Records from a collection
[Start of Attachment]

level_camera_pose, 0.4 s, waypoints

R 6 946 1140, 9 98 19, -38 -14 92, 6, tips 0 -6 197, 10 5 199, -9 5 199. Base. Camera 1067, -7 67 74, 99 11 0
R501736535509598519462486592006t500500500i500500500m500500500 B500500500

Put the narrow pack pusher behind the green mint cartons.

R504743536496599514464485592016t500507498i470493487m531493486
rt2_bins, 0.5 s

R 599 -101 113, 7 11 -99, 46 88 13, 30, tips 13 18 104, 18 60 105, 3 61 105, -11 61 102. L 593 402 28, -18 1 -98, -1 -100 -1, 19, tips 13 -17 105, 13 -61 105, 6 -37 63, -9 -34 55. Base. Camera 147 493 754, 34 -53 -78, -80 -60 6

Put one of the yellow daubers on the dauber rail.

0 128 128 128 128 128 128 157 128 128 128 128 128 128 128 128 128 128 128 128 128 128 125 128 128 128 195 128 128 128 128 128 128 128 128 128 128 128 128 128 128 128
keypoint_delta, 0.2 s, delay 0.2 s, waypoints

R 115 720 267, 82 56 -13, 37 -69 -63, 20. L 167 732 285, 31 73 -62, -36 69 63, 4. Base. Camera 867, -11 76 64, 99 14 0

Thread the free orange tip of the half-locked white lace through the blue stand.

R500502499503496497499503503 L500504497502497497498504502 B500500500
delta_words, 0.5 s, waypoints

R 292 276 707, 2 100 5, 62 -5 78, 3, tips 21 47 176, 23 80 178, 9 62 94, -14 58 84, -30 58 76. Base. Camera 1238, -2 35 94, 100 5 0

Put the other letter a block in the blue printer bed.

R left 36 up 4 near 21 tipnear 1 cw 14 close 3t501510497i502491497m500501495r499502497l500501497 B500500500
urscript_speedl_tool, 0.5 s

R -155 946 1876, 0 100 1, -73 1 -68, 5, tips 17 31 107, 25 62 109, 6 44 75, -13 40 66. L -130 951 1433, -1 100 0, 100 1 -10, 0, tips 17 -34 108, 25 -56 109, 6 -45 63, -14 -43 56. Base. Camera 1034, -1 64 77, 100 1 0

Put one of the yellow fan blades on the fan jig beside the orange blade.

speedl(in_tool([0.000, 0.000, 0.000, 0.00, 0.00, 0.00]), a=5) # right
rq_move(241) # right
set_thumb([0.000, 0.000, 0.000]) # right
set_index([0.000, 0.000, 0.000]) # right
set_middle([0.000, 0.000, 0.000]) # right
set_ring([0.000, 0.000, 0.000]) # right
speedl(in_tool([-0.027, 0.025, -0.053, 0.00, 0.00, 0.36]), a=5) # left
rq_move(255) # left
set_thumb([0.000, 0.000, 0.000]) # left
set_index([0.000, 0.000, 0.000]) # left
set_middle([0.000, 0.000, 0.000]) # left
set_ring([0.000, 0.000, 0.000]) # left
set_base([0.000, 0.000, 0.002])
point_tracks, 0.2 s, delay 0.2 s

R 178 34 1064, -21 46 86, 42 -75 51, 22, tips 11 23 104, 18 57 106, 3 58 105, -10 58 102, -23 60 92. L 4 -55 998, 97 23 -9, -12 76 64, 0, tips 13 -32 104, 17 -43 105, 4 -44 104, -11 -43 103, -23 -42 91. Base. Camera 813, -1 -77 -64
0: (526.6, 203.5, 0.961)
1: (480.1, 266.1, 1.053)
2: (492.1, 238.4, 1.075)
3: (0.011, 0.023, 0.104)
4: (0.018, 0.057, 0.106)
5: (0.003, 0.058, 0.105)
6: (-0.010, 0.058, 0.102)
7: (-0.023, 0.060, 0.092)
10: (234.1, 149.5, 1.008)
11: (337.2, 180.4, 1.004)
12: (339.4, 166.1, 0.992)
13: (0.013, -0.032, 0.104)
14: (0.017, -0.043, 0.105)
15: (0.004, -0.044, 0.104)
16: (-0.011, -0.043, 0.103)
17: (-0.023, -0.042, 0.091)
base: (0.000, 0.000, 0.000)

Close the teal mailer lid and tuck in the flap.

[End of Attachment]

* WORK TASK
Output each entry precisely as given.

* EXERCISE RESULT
level_camera_pose, 0.4 s, waypoints

R 6 946 1140, 9 98 19, -38 -14 92, 6, tips 0 -6 197, 10 5 199, -9 5 199. Base. Camera 1067, -7 67 74, 99 11 0
R501736535509598519462486592006t500500500i500500500m500500500 B500500500

Put the narrow pack pusher behind the green mint cartons.

R504743536496599514464485592016t500507498i470493487m531493486
rt2_bins, 0.5 s

R 599 -101 113, 7 11 -99, 46 88 13, 30, tips 13 18 104, 18 60 105, 3 61 105, -11 61 102. L 593 402 28, -18 1 -98, -1 -100 -1, 19, tips 13 -17 105, 13 -61 105, 6 -37 63, -9 -34 55. Base. Camera 147 493 754, 34 -53 -78, -80 -60 6

Put one of the yellow daubers on the dauber rail.

0 128 128 128 128 128 128 157 128 128 128 128 128 128 128 128 128 128 128 128 128 128 125 128 128 128 195 128 128 128 128 128 128 128 128 128 128 128 128 128 128 128
keypoint_delta, 0.2 s, delay 0.2 s, waypoints

R 115 720 267, 82 56 -13, 37 -69 -63, 20. L 167 732 285, 31 73 -62, -36 69 63, 4. Base. Camera 867, -11 76 64, 99 14 0

Thread the free orange tip of the half-locked white lace through the blue stand.

R500502499503496497499503503 L500504497502497497498504502 B500500500
delta_words, 0.5 s, waypoints

R 292 276 707, 2 100 5, 62 -5 78, 3, tips 21 47 176, 23 80 178, 9 62 94, -14 58 84, -30 58 76. Base. Camera 1238, -2 35 94, 100 5 0

Put the other letter a block in the blue printer bed.

R left 36 up 4 near 21 tipnear 1 cw 14 close 3t501510497i502491497m500501495r499502497l500501497 B500500500
urscript_speedl_tool, 0.5 s

R -155 946 1876, 0 100 1, -73 1 -68, 5, tips 17 31 107, 25 62 109, 6 44 75, -13 40 66. L -130 951 1433, -1 100 0, 100 1 -10, 0, tips 17 -34 108, 25 -56 109, 6 -45 63, -14 -43 56. Base. Camera 1034, -1 64 77, 100 1 0

Put one of the yellow fan blades on the fan jig beside the orange blade.

speedl(in_tool([0.000, 0.000, 0.000, 0.00, 0.00, 0.00]), a=5) # right
rq_move(241) # right
set_thumb([0.000, 0.000, 0.000]) # right
set_index([0.000, 0.000, 0.000]) # right
set_middle([0.000, 0.000, 0.000]) # right
set_ring([0.000, 0.000, 0.000]) # right
speedl(in_tool([-0.027, 0.025, -0.053, 0.00, 0.00, 0.36]), a=5) # left
rq_move(255) # left
set_thumb([0.000, 0.000, 0.000]) # left
set_index([0.000, 0.000, 0.000]) # left
set_middle([0.000, 0.000, 0.000]) # left
set_ring([0.000, 0.000, 0.000]) # left
set_base([0.000, 0.000, 0.002])
point_tracks, 0.2 s, delay 0.2 s

R 178 34 1064, -21 46 86, 42 -75 51, 22, tips 11 23 104, 18 57 106, 3 58 105, -10 58 102, -23 60 92. L 4 -55 998, 97 23 -9, -12 76 64, 0, tips 13 -32 104, 17 -43 105, 4 -44 104, -11 -43 103, -23 -42 91. Base. Camera 813, -1 -77 -64
0: (526.6, 203.5, 0.961)
1: (480.1, 266.1, 1.053)
2: (492.1, 238.4, 1.075)
3: (0.011, 0.023, 0.104)
4: (0.018, 0.057, 0.106)
5: (0.003, 0.058, 0.105)
6: (-0.010, 0.058, 0.102)
7: (-0.023, 0.060, 0.092)
10: (234.1, 149.5, 1.008)
11: (337.2, 180.4, 1.004)
12: (339.4, 166.1, 0.992)
13: (0.013, -0.032, 0.104)
14: (0.017, -0.043, 0.105)
15: (0.004, -0.044, 0.104)
16: (-0.011, -0.043, 0.103)
17: (-0.023, -0.042, 0.091)
base: (0.000, 0.000, 0.000)

Close the teal mailer lid and tuck in the flap.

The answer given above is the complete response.